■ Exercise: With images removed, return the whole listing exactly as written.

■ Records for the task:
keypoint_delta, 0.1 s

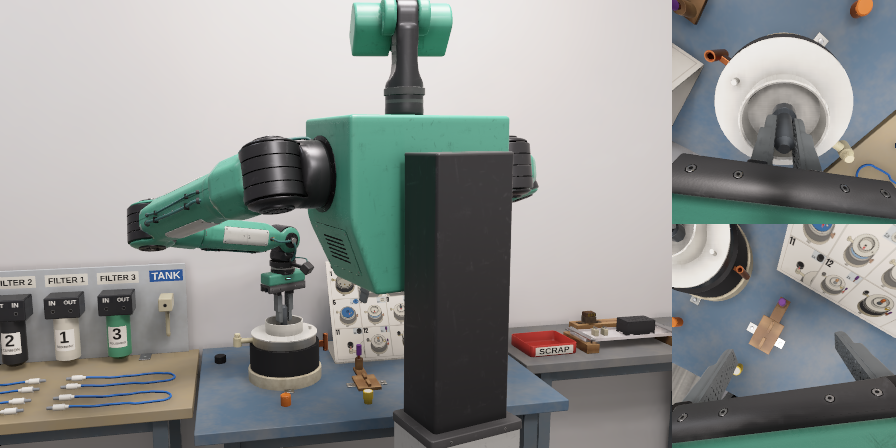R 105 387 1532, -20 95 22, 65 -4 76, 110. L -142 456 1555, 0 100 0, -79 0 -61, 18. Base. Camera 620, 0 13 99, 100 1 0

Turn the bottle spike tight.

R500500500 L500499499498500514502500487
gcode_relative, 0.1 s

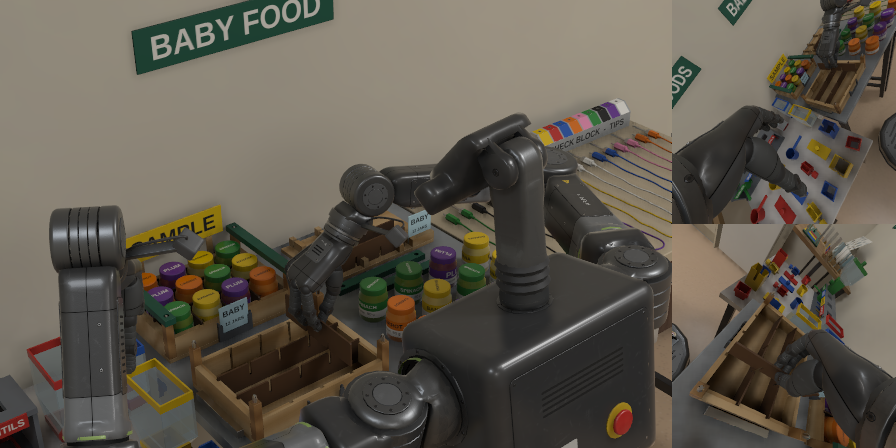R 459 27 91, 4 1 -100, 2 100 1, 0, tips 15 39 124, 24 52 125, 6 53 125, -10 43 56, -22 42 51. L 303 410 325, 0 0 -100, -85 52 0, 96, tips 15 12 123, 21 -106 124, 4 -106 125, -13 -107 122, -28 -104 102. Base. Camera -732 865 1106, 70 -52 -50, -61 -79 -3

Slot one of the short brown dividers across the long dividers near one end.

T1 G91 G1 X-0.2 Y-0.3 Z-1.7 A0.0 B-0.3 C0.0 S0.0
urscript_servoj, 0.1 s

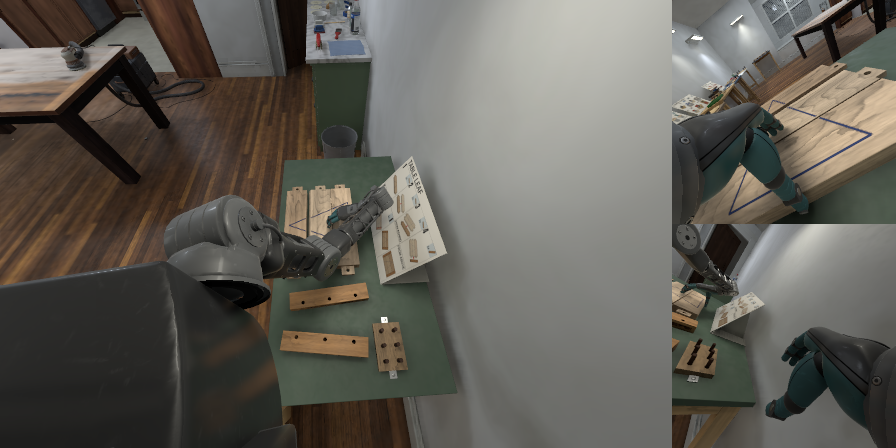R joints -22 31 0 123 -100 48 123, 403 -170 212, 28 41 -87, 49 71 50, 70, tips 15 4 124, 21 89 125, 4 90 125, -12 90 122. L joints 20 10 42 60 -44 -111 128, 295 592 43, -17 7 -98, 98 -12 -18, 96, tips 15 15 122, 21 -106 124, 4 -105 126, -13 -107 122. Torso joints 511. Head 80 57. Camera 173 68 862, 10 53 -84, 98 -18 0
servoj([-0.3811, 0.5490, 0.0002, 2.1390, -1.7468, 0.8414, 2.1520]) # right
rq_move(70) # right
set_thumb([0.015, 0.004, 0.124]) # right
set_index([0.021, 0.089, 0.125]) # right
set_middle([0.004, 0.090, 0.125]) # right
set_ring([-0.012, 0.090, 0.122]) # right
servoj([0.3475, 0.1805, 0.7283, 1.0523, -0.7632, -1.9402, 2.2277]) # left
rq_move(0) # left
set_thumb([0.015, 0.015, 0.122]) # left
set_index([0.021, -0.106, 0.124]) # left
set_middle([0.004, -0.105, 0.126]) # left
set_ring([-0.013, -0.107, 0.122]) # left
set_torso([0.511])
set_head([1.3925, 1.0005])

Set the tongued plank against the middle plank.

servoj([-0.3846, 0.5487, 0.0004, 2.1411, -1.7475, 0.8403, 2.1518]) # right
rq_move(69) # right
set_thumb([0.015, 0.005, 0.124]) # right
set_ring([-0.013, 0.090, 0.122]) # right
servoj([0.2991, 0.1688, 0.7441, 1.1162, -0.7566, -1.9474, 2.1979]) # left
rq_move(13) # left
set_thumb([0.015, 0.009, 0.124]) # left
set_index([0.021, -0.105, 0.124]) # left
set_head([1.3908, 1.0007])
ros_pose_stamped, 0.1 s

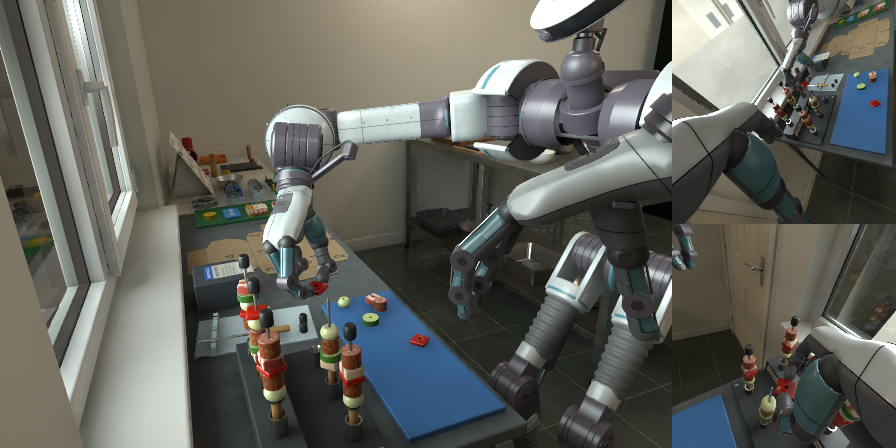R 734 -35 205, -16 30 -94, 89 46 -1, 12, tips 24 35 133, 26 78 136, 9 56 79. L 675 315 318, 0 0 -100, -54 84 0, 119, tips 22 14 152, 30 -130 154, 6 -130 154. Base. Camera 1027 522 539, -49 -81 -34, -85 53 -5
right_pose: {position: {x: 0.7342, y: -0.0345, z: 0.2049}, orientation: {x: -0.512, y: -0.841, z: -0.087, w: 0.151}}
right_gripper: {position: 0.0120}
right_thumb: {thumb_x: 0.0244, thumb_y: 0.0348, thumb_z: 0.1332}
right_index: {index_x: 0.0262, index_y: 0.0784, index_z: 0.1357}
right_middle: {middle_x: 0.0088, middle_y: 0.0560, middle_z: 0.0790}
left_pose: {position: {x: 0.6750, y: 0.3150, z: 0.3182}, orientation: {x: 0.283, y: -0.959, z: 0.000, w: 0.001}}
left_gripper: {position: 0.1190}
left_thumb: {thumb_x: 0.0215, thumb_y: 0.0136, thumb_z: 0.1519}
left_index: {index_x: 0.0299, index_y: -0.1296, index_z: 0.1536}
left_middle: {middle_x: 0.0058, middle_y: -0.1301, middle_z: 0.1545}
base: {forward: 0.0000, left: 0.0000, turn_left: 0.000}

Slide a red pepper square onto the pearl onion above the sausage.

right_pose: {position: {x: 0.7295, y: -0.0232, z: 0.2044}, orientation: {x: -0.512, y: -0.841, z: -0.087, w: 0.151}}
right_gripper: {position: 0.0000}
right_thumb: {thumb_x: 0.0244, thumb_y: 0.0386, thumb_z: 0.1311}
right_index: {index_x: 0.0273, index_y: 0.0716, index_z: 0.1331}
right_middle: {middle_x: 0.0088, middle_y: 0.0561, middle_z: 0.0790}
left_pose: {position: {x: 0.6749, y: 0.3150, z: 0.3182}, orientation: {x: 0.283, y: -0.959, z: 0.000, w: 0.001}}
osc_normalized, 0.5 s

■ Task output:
keypoint_delta, 0.1 s

R 105 387 1532, -20 95 22, 65 -4 76, 110. L -142 456 1555, 0 100 0, -79 0 -61, 18. Base. Camera 620, 0 13 99, 100 1 0

Turn the bottle spike tight.

R500500500 L500499499498500514502500487
gcode_relative, 0.1 s

R 459 27 91, 4 1 -100, 2 100 1, 0, tips 15 39 124, 24 52 125, 6 53 125, -10 43 56, -22 42 51. L 303 410 325, 0 0 -100, -85 52 0, 96, tips 15 12 123, 21 -106 124, 4 -106 125, -13 -107 122, -28 -104 102. Base. Camera -732 865 1106, 70 -52 -50, -61 -79 -3

Slot one of the short brown dividers across the long dividers near one end.

T1 G91 G1 X-0.2 Y-0.3 Z-1.7 A0.0 B-0.3 C0.0 S0.0
urscript_servoj, 0.1 s

R joints -22 31 0 123 -100 48 123, 403 -170 212, 28 41 -87, 49 71 50, 70, tips 15 4 124, 21 89 125, 4 90 125, -12 90 122. L joints 20 10 42 60 -44 -111 128, 295 592 43, -17 7 -98, 98 -12 -18, 96, tips 15 15 122, 21 -106 124, 4 -105 126, -13 -107 122. Torso joints 511. Head 80 57. Camera 173 68 862, 10 53 -84, 98 -18 0
servoj([-0.3811, 0.5490, 0.0002, 2.1390, -1.7468, 0.8414, 2.1520]) # right
rq_move(70) # right
set_thumb([0.015, 0.004, 0.124]) # right
set_index([0.021, 0.089, 0.125]) # right
set_middle([0.004, 0.090, 0.125]) # right
set_ring([-0.012, 0.090, 0.122]) # right
servoj([0.3475, 0.1805, 0.7283, 1.0523, -0.7632, -1.9402, 2.2277]) # left
rq_move(0) # left
set_thumb([0.015, 0.015, 0.122]) # left
set_index([0.021, -0.106, 0.124]) # left
set_middle([0.004, -0.105, 0.126]) # left
set_ring([-0.013, -0.107, 0.122]) # left
set_torso([0.511])
set_head([1.3925, 1.0005])

Set the tongued plank against the middle plank.

servoj([-0.3846, 0.5487, 0.0004, 2.1411, -1.7475, 0.8403, 2.1518]) # right
rq_move(69) # right
set_thumb([0.015, 0.005, 0.124]) # right
set_ring([-0.013, 0.090, 0.122]) # right
servoj([0.2991, 0.1688, 0.7441, 1.1162, -0.7566, -1.9474, 2.1979]) # left
rq_move(13) # left
set_thumb([0.015, 0.009, 0.124]) # left
set_index([0.021, -0.105, 0.124]) # left
set_head([1.3908, 1.0007])
ros_pose_stamped, 0.1 s

R 734 -35 205, -16 30 -94, 89 46 -1, 12, tips 24 35 133, 26 78 136, 9 56 79. L 675 315 318, 0 0 -100, -54 84 0, 119, tips 22 14 152, 30 -130 154, 6 -130 154. Base. Camera 1027 522 539, -49 -81 -34, -85 53 -5
right_pose: {position: {x: 0.7342, y: -0.0345, z: 0.2049}, orientation: {x: -0.512, y: -0.841, z: -0.087, w: 0.151}}
right_gripper: {position: 0.0120}
right_thumb: {thumb_x: 0.0244, thumb_y: 0.0348, thumb_z: 0.1332}
right_index: {index_x: 0.0262, index_y: 0.0784, index_z: 0.1357}
right_middle: {middle_x: 0.0088, middle_y: 0.0560, middle_z: 0.0790}
left_pose: {position: {x: 0.6750, y: 0.3150, z: 0.3182}, orientation: {x: 0.283, y: -0.959, z: 0.000, w: 0.001}}
left_gripper: {position: 0.1190}
left_thumb: {thumb_x: 0.0215, thumb_y: 0.0136, thumb_z: 0.1519}
left_index: {index_x: 0.0299, index_y: -0.1296, index_z: 0.1536}
left_middle: {middle_x: 0.0058, middle_y: -0.1301, middle_z: 0.1545}
base: {forward: 0.0000, left: 0.0000, turn_left: 0.000}

Slide a red pepper square onto the pearl onion above the sausage.

right_pose: {position: {x: 0.7295, y: -0.0232, z: 0.2044}, orientation: {x: -0.512, y: -0.841, z: -0.087, w: 0.151}}
right_gripper: {position: 0.0000}
right_thumb: {thumb_x: 0.0244, thumb_y: 0.0386, thumb_z: 0.1311}
right_index: {index_x: 0.0273, index_y: 0.0716, index_z: 0.1331}
right_middle: {middle_x: 0.0088, middle_y: 0.0561, middle_z: 0.0790}
left_pose: {position: {x: 0.6749, y: 0.3150, z: 0.3182}, orientation: {x: 0.283, y: -0.959, z: 0.000, w: 0.001}}
osc_normalized, 0.5 s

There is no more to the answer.